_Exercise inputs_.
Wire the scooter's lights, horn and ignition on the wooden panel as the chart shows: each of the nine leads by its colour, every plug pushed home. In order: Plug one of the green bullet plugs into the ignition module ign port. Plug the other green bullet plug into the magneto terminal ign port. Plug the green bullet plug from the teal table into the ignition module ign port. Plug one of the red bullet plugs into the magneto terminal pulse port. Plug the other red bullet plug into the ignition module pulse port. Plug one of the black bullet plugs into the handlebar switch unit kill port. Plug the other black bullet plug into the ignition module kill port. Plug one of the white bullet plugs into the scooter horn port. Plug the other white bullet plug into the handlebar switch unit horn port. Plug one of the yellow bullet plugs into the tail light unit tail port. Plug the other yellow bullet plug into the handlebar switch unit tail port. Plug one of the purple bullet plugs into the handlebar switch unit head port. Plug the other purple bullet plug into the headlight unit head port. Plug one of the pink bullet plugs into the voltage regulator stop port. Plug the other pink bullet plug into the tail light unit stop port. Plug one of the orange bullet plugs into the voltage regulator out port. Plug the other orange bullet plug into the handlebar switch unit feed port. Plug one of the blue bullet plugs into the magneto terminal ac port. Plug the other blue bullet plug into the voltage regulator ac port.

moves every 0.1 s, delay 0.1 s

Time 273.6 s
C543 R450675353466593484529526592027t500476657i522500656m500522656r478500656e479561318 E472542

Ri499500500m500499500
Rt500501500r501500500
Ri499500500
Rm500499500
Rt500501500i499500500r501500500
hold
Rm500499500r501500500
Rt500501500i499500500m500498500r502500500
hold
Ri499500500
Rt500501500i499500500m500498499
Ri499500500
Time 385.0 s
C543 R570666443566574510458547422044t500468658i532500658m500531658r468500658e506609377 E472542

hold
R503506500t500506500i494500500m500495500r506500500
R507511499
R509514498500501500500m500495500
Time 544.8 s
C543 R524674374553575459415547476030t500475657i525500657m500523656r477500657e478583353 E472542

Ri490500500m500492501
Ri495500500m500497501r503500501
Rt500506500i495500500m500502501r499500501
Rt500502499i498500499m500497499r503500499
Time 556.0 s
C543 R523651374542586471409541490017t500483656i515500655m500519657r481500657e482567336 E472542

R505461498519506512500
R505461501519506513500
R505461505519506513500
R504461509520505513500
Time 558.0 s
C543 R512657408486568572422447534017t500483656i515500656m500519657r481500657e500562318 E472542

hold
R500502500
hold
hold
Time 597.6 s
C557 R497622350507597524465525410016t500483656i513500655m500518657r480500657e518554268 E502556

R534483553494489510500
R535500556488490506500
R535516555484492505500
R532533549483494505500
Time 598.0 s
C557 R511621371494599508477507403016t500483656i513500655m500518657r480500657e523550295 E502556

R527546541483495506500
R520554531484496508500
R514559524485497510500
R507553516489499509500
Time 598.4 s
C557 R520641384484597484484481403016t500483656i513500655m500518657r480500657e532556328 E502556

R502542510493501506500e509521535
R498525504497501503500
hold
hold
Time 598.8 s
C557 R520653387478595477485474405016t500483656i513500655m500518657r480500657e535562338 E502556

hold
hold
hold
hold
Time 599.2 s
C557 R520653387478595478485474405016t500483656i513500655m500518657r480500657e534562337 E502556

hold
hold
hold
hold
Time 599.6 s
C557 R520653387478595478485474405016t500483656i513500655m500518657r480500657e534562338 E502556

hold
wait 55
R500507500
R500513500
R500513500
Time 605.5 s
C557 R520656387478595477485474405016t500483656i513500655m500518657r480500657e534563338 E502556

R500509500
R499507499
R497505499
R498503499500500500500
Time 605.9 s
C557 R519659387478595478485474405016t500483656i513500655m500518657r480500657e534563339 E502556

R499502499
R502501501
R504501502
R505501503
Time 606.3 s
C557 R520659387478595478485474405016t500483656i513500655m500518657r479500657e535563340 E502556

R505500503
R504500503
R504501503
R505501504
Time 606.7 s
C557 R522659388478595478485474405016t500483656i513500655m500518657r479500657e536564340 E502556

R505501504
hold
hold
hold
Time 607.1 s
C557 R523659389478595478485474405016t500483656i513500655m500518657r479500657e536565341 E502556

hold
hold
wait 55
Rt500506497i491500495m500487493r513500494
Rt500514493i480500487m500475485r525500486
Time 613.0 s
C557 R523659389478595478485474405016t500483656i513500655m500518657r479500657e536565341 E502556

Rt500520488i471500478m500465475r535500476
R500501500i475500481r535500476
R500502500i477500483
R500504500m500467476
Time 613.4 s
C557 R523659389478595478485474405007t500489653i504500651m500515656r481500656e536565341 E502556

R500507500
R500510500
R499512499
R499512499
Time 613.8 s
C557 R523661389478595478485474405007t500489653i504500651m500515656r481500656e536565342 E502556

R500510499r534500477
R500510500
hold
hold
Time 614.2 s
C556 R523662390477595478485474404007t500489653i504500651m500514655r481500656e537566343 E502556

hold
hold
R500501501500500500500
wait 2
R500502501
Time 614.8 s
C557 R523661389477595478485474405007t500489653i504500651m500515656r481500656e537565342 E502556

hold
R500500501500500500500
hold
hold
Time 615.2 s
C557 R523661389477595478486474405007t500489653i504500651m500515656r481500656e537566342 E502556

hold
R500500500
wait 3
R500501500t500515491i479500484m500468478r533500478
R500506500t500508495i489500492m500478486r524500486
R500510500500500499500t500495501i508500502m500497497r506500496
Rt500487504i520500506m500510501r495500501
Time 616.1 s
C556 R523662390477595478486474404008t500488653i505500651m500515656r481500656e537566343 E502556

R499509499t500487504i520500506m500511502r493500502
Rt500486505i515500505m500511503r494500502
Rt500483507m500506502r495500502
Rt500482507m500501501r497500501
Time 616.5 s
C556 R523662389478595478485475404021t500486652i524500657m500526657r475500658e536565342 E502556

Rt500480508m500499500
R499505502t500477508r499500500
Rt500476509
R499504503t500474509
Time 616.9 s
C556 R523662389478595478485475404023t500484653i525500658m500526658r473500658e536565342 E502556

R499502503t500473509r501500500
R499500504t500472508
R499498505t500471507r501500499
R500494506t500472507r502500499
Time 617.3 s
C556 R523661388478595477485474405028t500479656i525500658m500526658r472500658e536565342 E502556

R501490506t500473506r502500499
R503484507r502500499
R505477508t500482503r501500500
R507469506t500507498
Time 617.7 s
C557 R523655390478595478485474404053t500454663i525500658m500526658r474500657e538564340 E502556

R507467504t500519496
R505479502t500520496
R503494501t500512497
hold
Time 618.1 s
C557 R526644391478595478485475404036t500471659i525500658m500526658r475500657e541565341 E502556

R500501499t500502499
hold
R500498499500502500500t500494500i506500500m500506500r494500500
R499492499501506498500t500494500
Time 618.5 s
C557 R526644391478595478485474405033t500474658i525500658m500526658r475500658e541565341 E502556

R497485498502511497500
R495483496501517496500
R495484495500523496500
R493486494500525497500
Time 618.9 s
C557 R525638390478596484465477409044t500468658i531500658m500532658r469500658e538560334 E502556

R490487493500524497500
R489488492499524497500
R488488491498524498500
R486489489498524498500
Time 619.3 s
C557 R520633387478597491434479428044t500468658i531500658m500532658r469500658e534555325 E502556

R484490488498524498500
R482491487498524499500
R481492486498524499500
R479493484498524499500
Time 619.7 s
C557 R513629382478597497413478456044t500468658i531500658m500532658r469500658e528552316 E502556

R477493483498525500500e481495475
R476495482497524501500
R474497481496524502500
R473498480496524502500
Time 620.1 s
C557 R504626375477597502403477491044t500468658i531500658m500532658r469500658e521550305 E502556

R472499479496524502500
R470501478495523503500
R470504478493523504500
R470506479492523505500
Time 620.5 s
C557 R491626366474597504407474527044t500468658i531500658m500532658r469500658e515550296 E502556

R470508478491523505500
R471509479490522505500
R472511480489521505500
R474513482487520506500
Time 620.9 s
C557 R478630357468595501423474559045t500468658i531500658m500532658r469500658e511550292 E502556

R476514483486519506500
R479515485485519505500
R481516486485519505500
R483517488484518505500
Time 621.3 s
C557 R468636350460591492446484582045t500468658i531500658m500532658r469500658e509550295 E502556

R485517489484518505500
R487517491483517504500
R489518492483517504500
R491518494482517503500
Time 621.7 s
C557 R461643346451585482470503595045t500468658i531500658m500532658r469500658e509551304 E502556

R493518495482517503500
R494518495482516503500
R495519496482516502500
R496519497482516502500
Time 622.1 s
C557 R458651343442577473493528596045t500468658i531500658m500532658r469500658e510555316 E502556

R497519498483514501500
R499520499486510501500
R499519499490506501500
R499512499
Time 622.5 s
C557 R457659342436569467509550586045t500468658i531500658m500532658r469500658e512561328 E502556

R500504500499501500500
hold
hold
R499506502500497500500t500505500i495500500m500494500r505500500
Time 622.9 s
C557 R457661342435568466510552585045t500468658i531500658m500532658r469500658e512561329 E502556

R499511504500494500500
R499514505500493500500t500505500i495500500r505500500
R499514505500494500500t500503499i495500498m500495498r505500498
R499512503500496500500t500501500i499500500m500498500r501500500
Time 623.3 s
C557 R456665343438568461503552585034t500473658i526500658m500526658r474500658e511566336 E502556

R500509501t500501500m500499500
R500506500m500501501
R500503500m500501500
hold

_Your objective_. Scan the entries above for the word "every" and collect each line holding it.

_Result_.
Wire the scooter's lights, horn and ignition on the wooden panel as the chart shows: each of the nine leads by its colour, every plug pushed home. In order: Plug one of the green bullet plugs into the ignition module ign port. Plug the other green bullet plug into the magneto terminal ign port. Plug the green bullet plug from the teal table into the ignition module ign port. Plug one of the red bullet plugs into the magneto terminal pulse port. Plug the other red bullet plug into the ignition module pulse port. Plug one of the black bullet plugs into the handlebar switch unit kill port. Plug the other black bullet plug into the ignition module kill port. Plug one of the white bullet plugs into the scooter horn port. Plug the other white bullet plug into the handlebar switch unit horn port. Plug one of the yellow bullet plugs into the tail light unit tail port. Plug the other yellow bullet plug into the handlebar switch unit tail port. Plug one of the purple bullet plugs into the handlebar switch unit head port. Plug the other purple bullet plug into the headlight unit head port. Plug one of the pink bullet plugs into the voltage regulator stop port. Plug the other pink bullet plug into the tail light unit stop port. Plug one of the orange bullet plugs into the voltage regulator out port. Plug the other orange bullet plug into the handlebar switch unit feed port. Plug one of the blue bullet plugs into the magneto terminal ac port. Plug the other blue bullet plug into the voltage regulator ac port.
moves every 0.1 s, delay 0.1 s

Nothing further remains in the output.